Barnes, K. R., Hopkins, W. G., McGuigan, M. R., & Kilding, A. E. (2013). Effects of Different Uphill Interval-Training Programs on Running Economy and Performance. Int J Sports Physiol Perform.
Etxebarria, N., Anson, J. M., Pyne, D. B., & Ferguson, R. A. (2013). High-intensity cycle interval training improves cycling and running performance in triathletes. Eur J Sport Sci.
Gregor, R. J., Komi, P. V., & Järvinen, M. (1987). Achilles Tendon Forces During Cycling. Int J Sports Med, 08(S 1), S9-S14.
Midgley, A. W., McNaughton, L. R., & Jones, A. M. (2007). Training to enhance the physiological determinants of long-distance running performance: can valid recommendations be given to runners and coaches based on current scientific knowledge? Sports Med, 37(10), 857-880.
Millet, G. P., Candau, R. B., Barbier, B., Busso, T., Rouillon, J. D., & Chatard, J. C. (2002). Modelling the transfers of training effects on performance in elite triathletes. Int J Sports Med, 23(1), 55-63.
Paavolainen, L., Hakkinen, K., Hamalainen, I., Nummela, A., & Rusko, H. (1999). Explosive-strength training improves 5-km running time by improving running economy and muscle power. J Appl Physiol (1985), 86(5), 1527-1533.
Ronnestad, B. R., & Mujika, I. (2013). Optimizing strength training for running and cycling endurance performance: A review. Scand J Med Sci Sports.
Ruby, B., Robergs, R., Leadbetter, G., Mermier, C., Chick, T., & Stark, D. (1996). Cross-training between cycling and running in untrained females. J Sports Med Phys Fitness, 36(4), 246-254.

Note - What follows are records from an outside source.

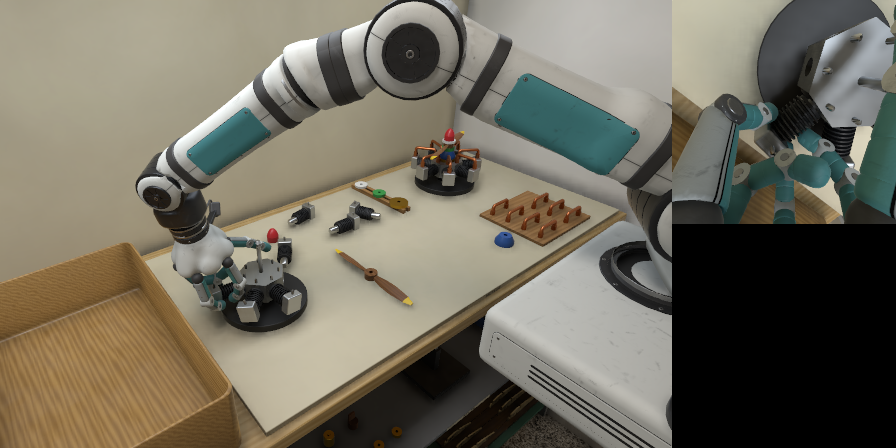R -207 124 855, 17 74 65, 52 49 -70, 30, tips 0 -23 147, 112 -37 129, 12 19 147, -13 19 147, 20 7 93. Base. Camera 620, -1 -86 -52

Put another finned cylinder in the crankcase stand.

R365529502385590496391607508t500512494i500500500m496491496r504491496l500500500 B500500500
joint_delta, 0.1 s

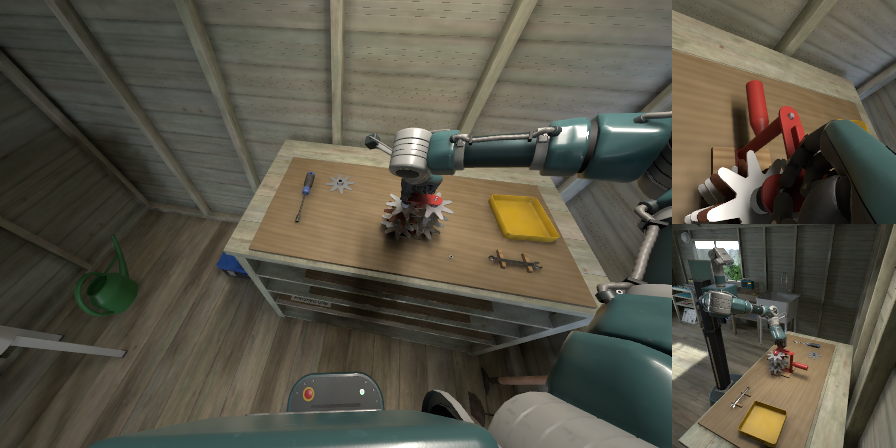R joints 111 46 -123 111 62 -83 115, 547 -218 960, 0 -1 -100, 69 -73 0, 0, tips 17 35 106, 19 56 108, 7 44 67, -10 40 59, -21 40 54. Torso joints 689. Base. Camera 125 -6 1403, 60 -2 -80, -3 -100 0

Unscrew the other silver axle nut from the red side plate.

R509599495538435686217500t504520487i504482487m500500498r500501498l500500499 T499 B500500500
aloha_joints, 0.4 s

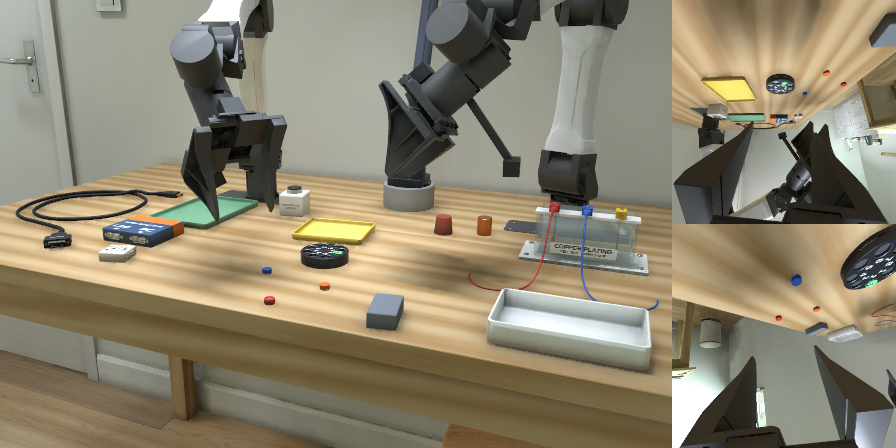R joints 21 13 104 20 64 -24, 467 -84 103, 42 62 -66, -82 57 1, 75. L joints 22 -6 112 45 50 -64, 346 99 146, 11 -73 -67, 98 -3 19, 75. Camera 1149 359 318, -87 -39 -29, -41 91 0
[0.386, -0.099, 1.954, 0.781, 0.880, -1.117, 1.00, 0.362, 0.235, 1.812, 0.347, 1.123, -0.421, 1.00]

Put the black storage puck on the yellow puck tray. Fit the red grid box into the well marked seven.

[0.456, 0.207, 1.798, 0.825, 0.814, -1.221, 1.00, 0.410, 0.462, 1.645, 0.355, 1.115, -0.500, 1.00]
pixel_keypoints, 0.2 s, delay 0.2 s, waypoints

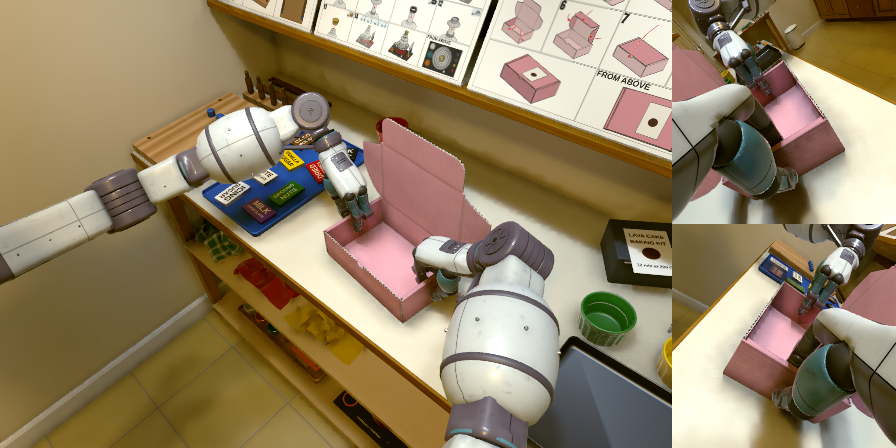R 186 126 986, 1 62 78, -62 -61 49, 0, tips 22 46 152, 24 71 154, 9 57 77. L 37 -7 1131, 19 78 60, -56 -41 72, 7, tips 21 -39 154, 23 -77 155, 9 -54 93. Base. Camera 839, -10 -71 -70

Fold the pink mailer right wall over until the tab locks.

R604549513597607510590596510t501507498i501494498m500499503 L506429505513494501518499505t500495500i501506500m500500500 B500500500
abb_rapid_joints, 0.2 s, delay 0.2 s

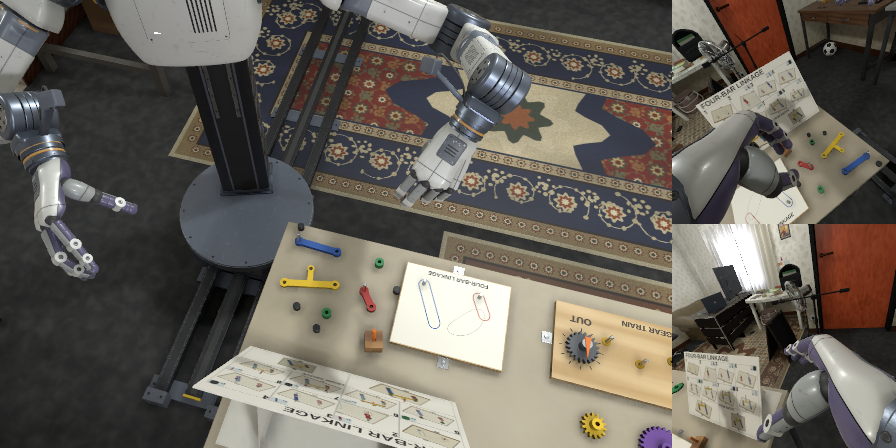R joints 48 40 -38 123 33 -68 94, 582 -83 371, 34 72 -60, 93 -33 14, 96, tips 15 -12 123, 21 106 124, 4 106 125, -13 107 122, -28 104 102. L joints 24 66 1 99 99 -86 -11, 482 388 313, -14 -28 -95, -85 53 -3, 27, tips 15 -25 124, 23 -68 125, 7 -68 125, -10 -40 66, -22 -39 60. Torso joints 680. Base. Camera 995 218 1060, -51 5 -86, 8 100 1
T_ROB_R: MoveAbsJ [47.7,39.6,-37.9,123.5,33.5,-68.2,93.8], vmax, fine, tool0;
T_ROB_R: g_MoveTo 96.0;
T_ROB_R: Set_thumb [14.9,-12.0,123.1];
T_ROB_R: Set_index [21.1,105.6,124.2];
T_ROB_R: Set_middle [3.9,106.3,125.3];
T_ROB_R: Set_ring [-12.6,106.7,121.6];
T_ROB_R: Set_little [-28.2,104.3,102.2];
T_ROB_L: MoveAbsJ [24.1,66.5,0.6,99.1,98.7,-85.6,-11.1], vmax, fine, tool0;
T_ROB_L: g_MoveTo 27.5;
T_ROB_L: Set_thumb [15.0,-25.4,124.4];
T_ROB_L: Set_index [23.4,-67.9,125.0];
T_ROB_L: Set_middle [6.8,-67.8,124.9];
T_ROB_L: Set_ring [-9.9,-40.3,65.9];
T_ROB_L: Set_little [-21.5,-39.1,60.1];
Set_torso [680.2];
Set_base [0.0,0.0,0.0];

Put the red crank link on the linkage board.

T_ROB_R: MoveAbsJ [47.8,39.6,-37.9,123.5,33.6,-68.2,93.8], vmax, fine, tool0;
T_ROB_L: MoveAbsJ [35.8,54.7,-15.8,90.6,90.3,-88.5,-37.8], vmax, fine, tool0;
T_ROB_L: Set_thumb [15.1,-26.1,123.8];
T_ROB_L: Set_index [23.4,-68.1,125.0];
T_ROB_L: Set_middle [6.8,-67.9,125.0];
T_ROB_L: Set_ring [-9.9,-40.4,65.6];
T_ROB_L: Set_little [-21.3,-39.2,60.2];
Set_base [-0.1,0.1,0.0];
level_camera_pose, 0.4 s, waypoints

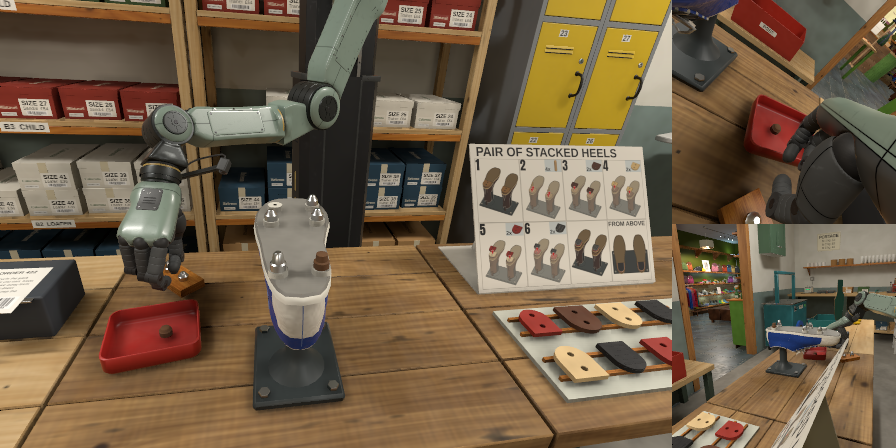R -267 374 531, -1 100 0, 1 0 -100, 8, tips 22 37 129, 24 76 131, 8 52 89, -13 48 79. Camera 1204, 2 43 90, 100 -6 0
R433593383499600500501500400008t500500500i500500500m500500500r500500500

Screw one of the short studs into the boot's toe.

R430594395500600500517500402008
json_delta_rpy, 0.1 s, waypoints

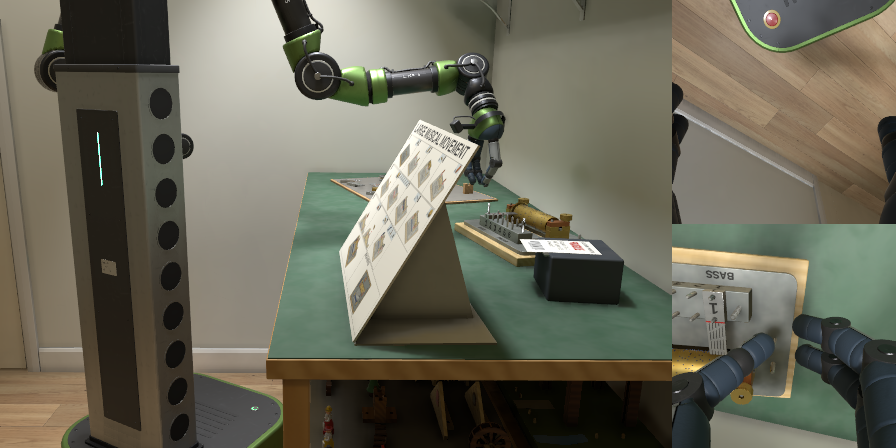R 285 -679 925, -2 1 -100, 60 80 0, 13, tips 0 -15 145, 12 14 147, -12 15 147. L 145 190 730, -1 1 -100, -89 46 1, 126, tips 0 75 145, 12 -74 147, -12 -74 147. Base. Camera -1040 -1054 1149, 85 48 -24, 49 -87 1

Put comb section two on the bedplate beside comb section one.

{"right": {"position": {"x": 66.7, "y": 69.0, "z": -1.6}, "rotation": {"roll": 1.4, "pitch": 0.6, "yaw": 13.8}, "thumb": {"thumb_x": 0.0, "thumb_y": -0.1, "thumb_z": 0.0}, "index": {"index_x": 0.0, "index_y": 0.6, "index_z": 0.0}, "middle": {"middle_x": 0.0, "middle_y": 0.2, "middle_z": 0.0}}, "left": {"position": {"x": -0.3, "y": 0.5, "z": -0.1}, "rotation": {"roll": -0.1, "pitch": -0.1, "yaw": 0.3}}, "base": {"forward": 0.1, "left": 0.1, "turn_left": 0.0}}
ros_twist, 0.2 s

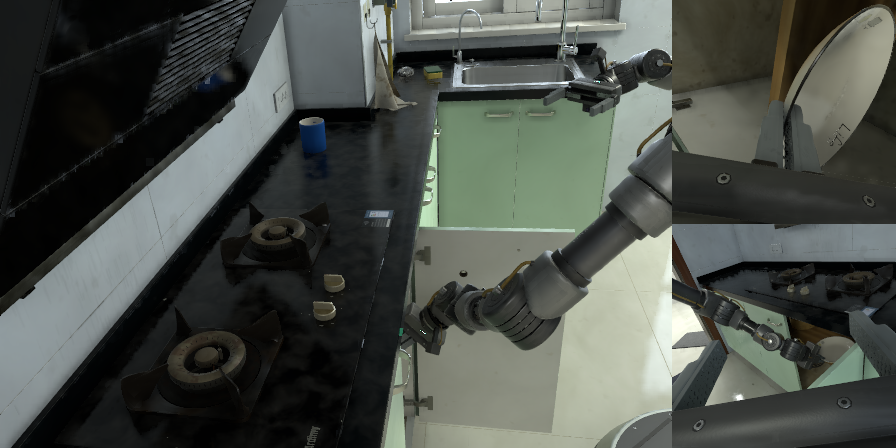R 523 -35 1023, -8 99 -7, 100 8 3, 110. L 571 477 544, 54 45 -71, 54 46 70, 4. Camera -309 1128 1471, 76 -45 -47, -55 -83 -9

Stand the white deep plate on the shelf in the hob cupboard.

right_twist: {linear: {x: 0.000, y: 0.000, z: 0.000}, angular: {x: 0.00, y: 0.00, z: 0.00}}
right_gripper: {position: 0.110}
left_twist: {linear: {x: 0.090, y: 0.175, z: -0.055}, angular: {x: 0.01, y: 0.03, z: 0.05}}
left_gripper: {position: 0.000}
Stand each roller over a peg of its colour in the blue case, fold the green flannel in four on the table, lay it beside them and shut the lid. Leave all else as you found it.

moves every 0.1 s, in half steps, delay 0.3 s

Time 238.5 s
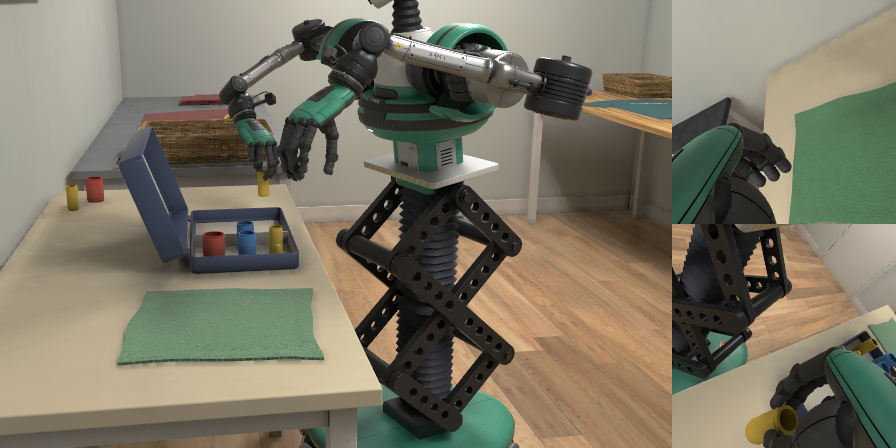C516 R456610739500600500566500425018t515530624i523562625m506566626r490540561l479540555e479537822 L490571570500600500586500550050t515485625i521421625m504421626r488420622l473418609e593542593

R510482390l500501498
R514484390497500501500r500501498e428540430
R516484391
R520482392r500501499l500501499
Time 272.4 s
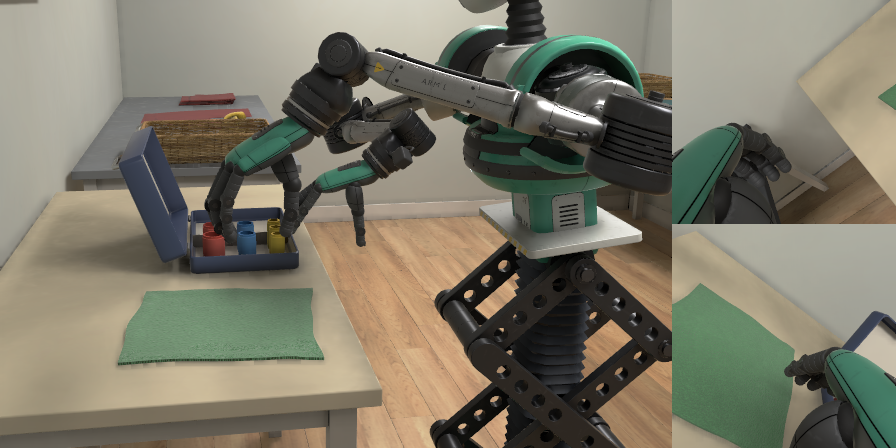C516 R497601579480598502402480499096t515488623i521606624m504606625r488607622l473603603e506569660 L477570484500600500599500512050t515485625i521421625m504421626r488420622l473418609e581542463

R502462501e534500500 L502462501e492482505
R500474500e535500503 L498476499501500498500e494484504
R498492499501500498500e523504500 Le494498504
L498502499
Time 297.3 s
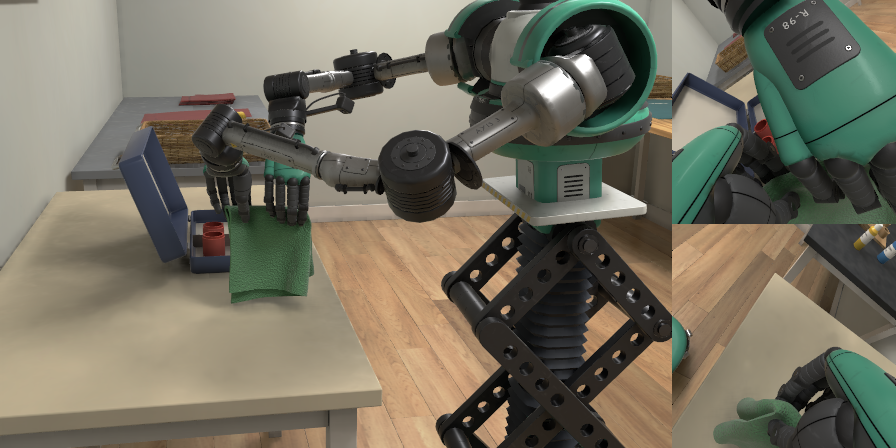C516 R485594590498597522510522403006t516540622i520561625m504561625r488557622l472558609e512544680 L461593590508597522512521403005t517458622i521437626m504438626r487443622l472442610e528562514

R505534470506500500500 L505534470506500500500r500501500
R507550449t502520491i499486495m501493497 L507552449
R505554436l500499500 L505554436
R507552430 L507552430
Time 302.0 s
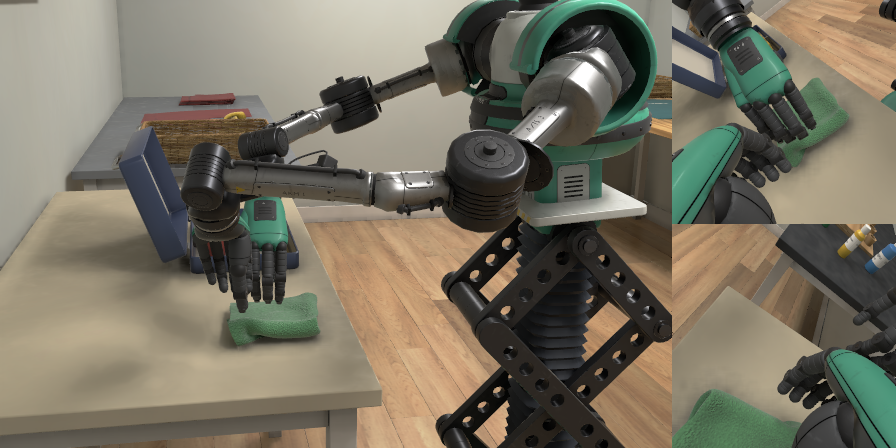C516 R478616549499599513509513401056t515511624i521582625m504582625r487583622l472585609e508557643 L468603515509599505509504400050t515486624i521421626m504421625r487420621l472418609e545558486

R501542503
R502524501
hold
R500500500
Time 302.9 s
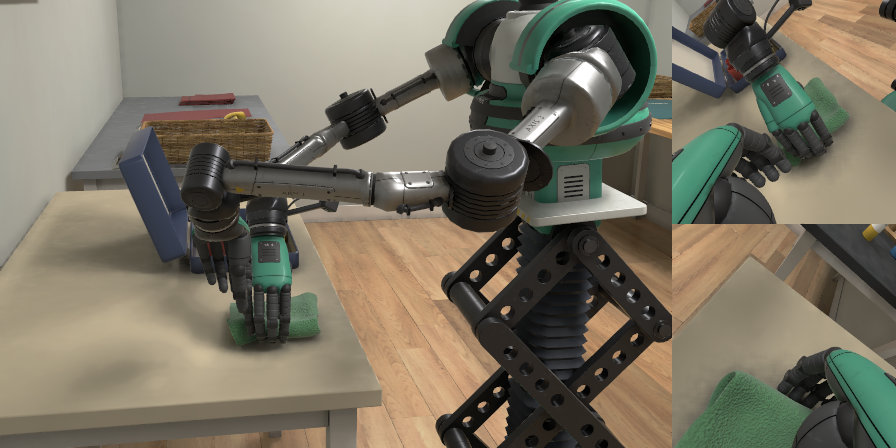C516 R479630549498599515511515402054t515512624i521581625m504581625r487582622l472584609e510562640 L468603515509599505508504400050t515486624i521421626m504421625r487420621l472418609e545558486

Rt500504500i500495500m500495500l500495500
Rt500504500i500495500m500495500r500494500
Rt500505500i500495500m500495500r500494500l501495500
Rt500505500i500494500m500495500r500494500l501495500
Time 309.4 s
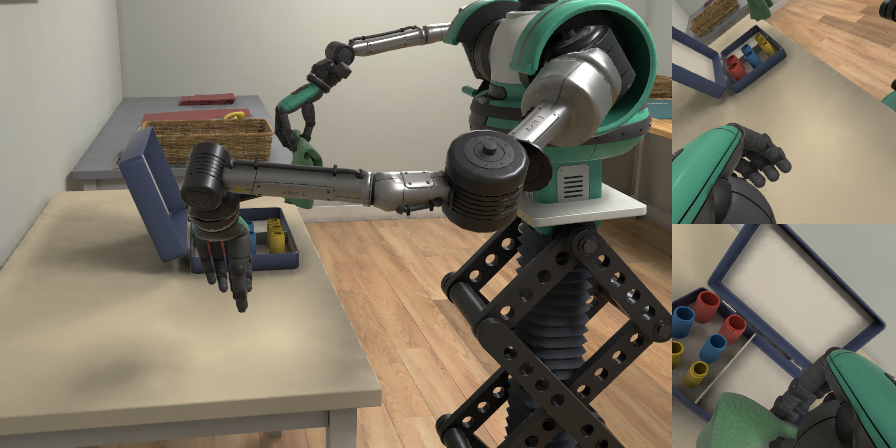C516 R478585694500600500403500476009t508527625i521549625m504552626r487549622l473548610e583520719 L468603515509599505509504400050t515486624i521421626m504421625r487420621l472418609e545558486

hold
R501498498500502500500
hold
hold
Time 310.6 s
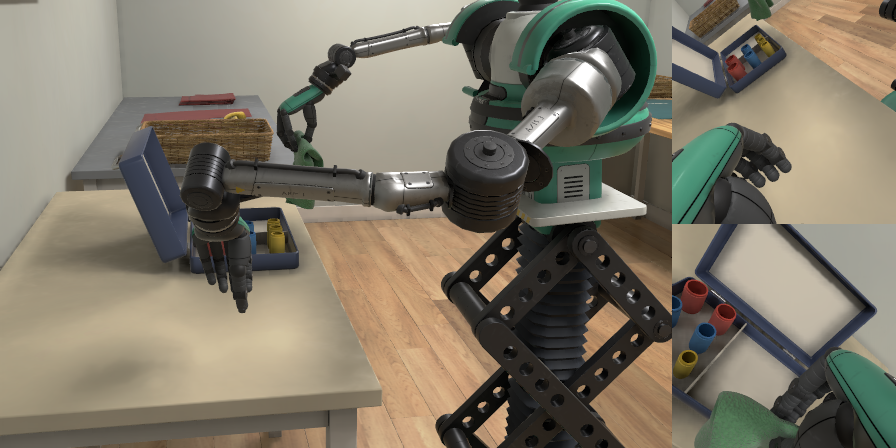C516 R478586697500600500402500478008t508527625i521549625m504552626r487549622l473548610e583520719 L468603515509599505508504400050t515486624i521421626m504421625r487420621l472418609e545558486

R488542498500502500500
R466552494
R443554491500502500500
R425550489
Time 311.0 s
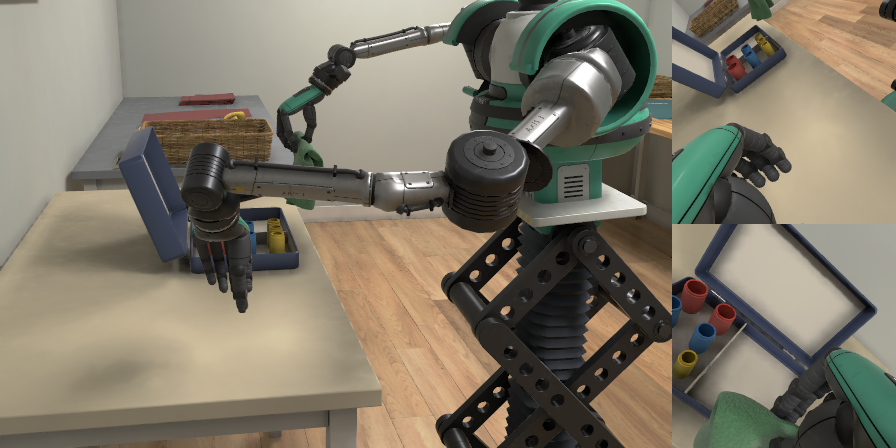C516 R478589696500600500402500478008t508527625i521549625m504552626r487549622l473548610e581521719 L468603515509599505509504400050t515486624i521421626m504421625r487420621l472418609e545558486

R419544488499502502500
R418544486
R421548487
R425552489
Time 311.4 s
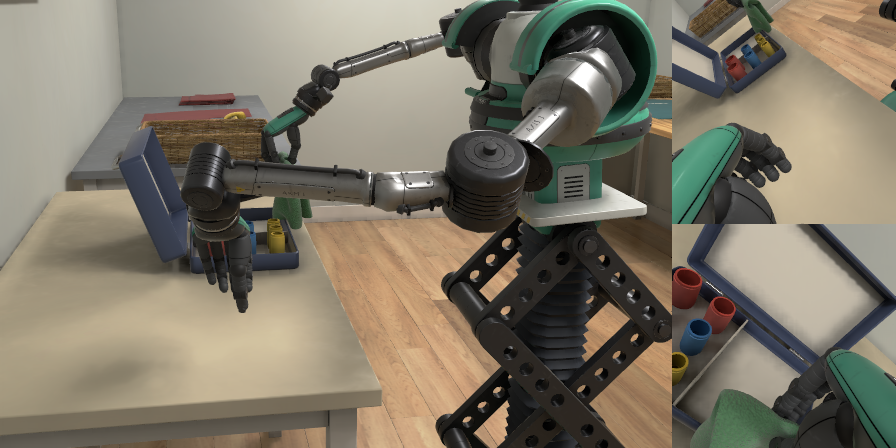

Saunders, P. U., Pyne, D. B., Telford, R. D., & Hawley, J. A. (2004). Factors affecting running economy in trained distance runners. Sports Med, 34(7), 465-485.
Saunders, P. U., Telford, R. D., Pyne, D. B., Peltola, E. M., Cunningham, R. B., Gore, C. J., & Hawley, J. A. (2006). Short-term plyometric training improves running economy in highly trained middle and long distance runners. J Strength Cond Res, 20(4), 947-954.
White, L. J., Dressendorfer, R. H., Muller, S. M., & Ferguson, M. A. (2003). Effectiveness of cycle cross-training between competitive seasons in female distance runners. J Strength Cond Res, 17(2), 319-323.